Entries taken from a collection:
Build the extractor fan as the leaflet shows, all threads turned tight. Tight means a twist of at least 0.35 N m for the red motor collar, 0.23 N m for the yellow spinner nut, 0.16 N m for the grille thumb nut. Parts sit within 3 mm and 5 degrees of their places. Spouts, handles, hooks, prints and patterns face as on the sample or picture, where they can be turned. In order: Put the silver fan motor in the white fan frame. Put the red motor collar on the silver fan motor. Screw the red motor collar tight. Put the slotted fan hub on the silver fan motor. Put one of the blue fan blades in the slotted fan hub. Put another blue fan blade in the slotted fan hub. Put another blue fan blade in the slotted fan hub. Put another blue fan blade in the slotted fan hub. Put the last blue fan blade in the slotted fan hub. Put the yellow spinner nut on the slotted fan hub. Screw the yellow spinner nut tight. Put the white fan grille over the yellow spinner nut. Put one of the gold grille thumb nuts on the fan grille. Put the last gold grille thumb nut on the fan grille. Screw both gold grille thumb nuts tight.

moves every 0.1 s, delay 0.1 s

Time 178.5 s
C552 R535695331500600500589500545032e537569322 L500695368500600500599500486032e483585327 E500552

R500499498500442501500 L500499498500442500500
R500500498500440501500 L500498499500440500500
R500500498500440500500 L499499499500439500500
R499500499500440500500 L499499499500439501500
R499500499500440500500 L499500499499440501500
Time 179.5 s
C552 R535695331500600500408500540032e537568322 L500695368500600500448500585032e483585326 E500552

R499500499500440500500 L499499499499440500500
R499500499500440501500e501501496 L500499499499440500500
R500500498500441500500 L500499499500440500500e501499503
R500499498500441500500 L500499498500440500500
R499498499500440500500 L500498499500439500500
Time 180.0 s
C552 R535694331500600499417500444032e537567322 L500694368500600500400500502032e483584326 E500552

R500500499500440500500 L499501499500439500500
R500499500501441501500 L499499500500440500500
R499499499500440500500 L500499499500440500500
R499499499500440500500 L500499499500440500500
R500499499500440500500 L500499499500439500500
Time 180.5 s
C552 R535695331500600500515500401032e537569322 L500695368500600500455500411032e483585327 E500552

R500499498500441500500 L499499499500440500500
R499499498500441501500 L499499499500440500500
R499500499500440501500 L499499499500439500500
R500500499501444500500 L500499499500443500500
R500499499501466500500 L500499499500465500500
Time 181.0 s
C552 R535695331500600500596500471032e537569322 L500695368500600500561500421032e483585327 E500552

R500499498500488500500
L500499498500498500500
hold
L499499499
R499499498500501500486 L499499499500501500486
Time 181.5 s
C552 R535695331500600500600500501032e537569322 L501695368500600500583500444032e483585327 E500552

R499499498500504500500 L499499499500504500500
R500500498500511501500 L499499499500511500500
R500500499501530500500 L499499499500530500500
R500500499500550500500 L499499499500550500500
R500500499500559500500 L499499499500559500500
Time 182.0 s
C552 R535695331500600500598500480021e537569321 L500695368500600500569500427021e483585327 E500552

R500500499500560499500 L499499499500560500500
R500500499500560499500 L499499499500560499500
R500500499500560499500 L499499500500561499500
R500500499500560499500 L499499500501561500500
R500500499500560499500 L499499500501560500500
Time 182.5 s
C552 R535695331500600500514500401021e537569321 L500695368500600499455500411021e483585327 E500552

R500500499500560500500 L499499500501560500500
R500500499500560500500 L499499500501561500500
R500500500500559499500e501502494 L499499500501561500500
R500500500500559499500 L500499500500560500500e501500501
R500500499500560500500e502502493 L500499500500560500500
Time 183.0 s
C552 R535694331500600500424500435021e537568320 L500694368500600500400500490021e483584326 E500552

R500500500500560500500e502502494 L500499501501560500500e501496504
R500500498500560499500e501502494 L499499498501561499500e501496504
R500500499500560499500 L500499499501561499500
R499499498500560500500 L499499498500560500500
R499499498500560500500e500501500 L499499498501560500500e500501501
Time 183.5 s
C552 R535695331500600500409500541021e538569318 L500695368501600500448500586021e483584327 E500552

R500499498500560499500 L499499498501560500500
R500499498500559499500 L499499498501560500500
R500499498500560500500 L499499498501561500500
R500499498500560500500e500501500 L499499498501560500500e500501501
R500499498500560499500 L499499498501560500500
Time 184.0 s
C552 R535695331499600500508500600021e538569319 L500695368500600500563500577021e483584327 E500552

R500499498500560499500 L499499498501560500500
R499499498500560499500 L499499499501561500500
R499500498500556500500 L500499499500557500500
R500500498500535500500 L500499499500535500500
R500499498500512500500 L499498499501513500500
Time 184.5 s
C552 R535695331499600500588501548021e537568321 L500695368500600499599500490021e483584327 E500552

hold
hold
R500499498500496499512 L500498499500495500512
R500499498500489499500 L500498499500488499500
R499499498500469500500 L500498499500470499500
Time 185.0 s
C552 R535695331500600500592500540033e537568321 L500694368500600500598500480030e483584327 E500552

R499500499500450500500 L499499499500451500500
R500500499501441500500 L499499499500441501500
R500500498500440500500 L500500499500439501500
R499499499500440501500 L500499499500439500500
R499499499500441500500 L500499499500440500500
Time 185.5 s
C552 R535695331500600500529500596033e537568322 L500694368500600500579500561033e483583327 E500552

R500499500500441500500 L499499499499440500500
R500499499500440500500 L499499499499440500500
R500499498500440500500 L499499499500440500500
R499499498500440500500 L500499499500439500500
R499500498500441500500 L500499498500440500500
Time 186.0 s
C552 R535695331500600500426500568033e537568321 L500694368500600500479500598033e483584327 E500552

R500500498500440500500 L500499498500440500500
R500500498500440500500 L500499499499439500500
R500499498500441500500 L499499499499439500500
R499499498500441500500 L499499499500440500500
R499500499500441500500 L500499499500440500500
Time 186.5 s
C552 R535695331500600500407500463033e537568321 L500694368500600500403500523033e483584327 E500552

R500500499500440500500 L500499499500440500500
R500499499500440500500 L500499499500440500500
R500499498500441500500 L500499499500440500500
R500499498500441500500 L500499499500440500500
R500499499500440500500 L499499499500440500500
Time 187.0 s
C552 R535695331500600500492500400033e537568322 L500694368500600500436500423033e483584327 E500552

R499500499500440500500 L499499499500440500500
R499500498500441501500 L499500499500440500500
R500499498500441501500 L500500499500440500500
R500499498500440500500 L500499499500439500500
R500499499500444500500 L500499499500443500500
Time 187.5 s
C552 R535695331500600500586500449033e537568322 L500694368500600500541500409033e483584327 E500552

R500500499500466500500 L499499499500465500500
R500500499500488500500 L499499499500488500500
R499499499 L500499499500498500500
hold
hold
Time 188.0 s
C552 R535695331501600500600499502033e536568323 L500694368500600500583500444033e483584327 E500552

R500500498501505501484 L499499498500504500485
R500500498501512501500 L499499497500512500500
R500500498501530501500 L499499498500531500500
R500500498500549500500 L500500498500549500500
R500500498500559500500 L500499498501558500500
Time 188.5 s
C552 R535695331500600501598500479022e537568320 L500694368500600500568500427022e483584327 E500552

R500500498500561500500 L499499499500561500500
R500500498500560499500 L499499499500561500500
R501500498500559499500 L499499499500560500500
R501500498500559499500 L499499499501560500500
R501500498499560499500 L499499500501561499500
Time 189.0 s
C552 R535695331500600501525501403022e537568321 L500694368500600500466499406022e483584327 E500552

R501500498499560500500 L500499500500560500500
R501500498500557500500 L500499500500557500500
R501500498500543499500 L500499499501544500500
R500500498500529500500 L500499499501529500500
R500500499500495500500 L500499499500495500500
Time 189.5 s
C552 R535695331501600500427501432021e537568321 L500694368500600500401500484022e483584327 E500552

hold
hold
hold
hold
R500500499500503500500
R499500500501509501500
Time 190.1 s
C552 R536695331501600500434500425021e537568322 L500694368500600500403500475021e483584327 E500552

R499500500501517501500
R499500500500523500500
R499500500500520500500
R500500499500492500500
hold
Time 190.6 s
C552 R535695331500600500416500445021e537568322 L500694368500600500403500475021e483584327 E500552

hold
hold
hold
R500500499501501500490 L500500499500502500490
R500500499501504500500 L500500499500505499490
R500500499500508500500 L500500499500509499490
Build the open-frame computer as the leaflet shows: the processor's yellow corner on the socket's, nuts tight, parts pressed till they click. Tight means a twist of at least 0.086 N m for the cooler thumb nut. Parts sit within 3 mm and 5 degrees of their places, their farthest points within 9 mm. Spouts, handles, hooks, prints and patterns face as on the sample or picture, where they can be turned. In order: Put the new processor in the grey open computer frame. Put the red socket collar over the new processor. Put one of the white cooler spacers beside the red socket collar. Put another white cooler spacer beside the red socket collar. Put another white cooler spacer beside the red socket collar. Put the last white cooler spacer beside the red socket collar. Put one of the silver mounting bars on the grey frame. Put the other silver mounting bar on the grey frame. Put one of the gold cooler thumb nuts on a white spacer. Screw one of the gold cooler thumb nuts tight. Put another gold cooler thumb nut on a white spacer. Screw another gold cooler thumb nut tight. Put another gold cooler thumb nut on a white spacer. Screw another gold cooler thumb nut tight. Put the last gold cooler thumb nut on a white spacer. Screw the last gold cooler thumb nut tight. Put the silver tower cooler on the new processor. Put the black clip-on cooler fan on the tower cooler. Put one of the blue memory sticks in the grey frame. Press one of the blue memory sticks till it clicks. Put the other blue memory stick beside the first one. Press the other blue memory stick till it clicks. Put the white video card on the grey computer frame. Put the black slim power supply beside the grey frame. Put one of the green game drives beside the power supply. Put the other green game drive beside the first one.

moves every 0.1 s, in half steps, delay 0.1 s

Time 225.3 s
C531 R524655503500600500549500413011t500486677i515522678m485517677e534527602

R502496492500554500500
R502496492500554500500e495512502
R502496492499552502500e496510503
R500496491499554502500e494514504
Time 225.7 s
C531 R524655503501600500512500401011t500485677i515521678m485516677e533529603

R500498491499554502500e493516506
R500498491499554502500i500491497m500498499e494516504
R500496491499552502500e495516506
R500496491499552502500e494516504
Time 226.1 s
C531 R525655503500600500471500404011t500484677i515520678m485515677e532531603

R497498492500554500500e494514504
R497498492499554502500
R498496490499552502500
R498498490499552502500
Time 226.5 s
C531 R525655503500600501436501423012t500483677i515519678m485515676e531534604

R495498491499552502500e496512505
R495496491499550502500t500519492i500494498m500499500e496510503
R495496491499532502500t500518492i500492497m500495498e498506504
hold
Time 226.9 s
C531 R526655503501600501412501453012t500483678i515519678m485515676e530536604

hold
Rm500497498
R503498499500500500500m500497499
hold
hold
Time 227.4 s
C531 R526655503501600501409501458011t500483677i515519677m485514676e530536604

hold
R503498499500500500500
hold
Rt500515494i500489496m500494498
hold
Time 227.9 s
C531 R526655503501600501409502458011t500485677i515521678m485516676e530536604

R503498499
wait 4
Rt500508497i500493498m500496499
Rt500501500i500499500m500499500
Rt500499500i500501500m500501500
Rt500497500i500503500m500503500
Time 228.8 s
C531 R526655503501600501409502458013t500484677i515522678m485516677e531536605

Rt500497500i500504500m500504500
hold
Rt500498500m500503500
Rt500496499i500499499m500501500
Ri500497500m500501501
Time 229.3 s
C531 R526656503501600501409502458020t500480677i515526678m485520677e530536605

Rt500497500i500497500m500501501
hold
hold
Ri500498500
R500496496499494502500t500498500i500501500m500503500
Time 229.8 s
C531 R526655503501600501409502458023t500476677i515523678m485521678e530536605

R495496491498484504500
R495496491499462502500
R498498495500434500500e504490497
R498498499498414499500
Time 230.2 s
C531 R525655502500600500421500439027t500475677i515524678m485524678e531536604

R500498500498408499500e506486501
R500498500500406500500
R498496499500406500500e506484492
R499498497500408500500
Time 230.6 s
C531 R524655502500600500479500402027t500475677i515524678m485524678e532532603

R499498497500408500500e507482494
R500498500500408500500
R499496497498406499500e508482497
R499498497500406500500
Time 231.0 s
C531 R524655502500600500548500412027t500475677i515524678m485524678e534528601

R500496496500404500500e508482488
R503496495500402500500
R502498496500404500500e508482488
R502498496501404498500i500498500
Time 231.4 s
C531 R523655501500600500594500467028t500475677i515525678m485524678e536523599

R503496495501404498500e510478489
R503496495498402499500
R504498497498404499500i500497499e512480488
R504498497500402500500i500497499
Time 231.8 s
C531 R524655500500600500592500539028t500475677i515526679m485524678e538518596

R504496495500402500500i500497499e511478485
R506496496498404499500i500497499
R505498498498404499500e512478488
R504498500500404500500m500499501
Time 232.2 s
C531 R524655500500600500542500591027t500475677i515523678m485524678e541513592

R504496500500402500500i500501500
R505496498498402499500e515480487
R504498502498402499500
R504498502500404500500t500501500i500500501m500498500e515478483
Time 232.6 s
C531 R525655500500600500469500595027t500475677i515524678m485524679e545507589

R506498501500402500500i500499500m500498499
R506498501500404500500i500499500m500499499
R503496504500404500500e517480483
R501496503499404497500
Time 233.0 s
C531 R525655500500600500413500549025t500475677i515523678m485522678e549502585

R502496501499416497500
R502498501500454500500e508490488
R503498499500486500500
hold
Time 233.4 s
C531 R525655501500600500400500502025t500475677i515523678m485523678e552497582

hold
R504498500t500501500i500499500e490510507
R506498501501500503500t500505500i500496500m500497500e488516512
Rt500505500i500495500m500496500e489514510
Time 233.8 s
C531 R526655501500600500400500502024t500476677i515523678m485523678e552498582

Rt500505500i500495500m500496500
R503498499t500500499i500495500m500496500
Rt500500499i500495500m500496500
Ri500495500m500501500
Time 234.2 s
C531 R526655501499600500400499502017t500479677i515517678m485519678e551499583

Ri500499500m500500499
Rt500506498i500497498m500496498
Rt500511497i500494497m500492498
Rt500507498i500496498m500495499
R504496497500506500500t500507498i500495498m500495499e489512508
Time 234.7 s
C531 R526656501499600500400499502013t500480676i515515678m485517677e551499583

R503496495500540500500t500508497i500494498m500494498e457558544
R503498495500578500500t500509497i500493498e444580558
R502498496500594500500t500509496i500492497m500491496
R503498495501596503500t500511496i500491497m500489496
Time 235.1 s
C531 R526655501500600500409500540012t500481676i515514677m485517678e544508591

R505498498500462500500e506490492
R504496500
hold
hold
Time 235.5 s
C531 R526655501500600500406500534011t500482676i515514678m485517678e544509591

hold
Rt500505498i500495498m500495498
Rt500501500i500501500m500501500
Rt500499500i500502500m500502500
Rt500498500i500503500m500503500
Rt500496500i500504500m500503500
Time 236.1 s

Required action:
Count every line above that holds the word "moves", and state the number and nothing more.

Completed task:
2